On Tuesday, the government clarified its policy on foreign direct investment (FDI) in e-commerce and online retail consumer businesses that operate as marketplaces. While it allowed 100 per cent FDI through automatic route, it also expanded the scope of marketplace to include support services (to sellers) like warehousing, logistics, order fulfillment, call centre, payment collection and other services. If the e-commerce industry is set to be a direct beneficiary of the same, real estate experts see it as an opportunity for the sector and say that the permission for 100 per cent FDI in marketplace e-retailing will lead to a pick-up in demand for office space, warehousing and logistic spaces as there will be new entrants in the market.

“India is already host to some of the largest global e-commerce players. The announcement that 100 per cent FDI will now be allowed in e-commerce is going to open the floodgates to a host of other players in this segment,” JLL India chairman and country head Anuj Puri said in a report.

He pointed that the new players would require large office spaces to house their back-end teams and this demand would be naturally directed to the seven major cities.

Samantak Das, chief economist at Knight Frank also said that government’s decision on FDI will first lead to a rise in the demand for office space. “Entrepreneurs and companies looking to enter the marketplace segment will first look for office space in major cities and so there will be a pick-up in demand for office space in the near future and will continue to grow,” said Das. He added that since the share of e-tailing out of the total retail business is expected to grow from 2 per cent to 11 per cent by 2019, it will lead to a derived demand for other related services.

Puri pointed that even the logistics and warehousing demand will rise and that will spread across the country. “The second impact will be on the demand for warehousing and logistics real estate. Unlike the demand for office spaces, this additional requirement will be spread fairly evenly across Indian cities,” Puri said.

As e-commerce players need to deliver products quickly to their customers, there is a sense that the most important clientele segments for them are in the tier-II and tier-III cities.

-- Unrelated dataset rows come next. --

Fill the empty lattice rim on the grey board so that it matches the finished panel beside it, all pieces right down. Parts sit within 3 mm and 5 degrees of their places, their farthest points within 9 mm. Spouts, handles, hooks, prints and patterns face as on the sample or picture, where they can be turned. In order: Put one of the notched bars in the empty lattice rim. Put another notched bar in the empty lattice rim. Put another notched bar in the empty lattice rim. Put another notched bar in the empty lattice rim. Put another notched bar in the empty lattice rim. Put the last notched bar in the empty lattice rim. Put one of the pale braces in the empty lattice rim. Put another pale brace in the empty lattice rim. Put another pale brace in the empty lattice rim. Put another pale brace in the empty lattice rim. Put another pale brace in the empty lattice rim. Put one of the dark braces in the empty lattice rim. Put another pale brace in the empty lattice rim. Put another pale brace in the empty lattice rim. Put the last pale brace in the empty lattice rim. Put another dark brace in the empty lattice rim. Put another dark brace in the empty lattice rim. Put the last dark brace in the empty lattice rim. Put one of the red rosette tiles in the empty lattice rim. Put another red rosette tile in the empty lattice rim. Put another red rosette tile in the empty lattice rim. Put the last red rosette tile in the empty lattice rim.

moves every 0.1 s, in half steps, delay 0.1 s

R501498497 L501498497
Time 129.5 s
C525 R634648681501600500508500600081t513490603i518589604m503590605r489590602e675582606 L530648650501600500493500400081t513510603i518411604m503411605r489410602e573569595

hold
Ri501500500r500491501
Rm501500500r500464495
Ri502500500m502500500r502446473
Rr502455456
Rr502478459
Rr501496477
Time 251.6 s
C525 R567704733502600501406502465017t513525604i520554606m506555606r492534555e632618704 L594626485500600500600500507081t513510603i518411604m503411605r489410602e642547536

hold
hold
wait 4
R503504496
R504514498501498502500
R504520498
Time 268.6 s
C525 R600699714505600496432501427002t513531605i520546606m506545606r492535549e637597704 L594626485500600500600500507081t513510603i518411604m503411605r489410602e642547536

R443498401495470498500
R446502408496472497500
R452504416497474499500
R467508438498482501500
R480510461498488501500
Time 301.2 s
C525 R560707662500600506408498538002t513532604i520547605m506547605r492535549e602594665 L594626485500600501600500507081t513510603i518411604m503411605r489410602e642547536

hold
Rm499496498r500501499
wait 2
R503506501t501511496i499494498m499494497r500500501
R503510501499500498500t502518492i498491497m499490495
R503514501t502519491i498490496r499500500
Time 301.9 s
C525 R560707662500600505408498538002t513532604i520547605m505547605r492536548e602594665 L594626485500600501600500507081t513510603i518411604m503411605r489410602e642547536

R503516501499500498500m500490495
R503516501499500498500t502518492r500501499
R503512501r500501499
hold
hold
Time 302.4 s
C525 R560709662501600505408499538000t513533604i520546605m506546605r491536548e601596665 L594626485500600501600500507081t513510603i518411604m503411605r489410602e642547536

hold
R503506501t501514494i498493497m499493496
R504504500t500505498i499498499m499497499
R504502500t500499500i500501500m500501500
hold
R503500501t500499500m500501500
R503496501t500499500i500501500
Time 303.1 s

“We will therefore see a significant step-up in demand for warehousing spaces in and around these cities,” Puri added. Indian real estate sector, particularly housing segment, is facing a huge slowdown from last 2-3 years. However, office and warehousing segments have been performing better due to demand of spaces from corporates especially e-commerce firms.

Das, however, pointed that the real estate demand for warehousing space will take some time to pick up. “Currently, the major criteria for setting up warehouse is tax efficiency as the companies look to save on inter-state tax. However, after the introduction of GST and inter-state tax irritant going away, there will be a real pick-up in demand for warehousing space,” said Das. He also pointed that the real take-off will be in the tier-II and tier-III cities as both warehousing and logistic network will spread going forward.

If the FDI permission is a positive, the government’s decision to put a cap on the percentage of sale done by a single vendor or a group company and their ability to influence discount on price of goods and services has dampened the sentiments of marketplace players. This may however see the brick and mortar players becoming more competitive and they may go an on expansionary mode.

“E-commerce players now will be unable to sell below market prices and not more than 25 per cent of sales will happen via one vendor…this announcement brings brick-and- mortal retailers on a more level playing field, and would help to still the outcry over unfair trade practices to an extent,” Puri said.

“Overall, this is positive for the retail industry; more rational behaviour will now prevail in terms of market trade practices, and mounting of losses by most e-commerce companies will be curtailed. Online sales may reduce as deep discounts disappear, although losses will also be capped,” Puri added.